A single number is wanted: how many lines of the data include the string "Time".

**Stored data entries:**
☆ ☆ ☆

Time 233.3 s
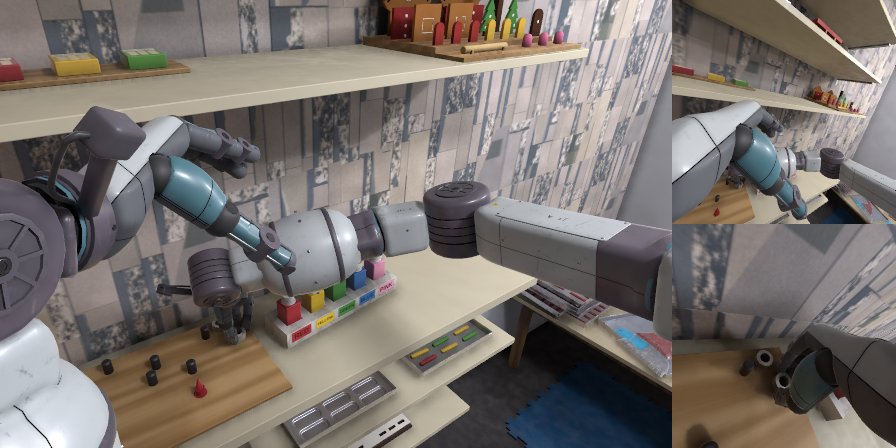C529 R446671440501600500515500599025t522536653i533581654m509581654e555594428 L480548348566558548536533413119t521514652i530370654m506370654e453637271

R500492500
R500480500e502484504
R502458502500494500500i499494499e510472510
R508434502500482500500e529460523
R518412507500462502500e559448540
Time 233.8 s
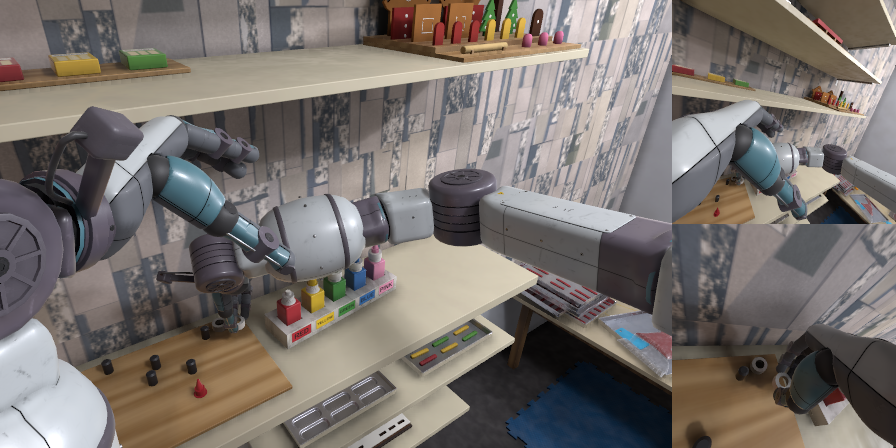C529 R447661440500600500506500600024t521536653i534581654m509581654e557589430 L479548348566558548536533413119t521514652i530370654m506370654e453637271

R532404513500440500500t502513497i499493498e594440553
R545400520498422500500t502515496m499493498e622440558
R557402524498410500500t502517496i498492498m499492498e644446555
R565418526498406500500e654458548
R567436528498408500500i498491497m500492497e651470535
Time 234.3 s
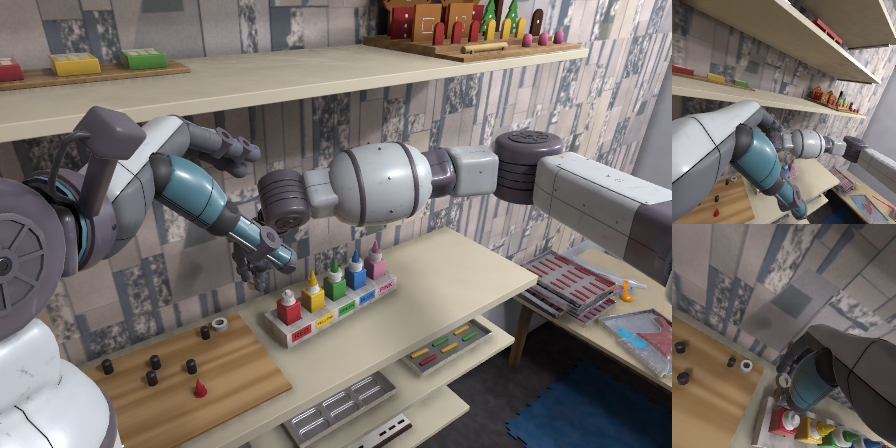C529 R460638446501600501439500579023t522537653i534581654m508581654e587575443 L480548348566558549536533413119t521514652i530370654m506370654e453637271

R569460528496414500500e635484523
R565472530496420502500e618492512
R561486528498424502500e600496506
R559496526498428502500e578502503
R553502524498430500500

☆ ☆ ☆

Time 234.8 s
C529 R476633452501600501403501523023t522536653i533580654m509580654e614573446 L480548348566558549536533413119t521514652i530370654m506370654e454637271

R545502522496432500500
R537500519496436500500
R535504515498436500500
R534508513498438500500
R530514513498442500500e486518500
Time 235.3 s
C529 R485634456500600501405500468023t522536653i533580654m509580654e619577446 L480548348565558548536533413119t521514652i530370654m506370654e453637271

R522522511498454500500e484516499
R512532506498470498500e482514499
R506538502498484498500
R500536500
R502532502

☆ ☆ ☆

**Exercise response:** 5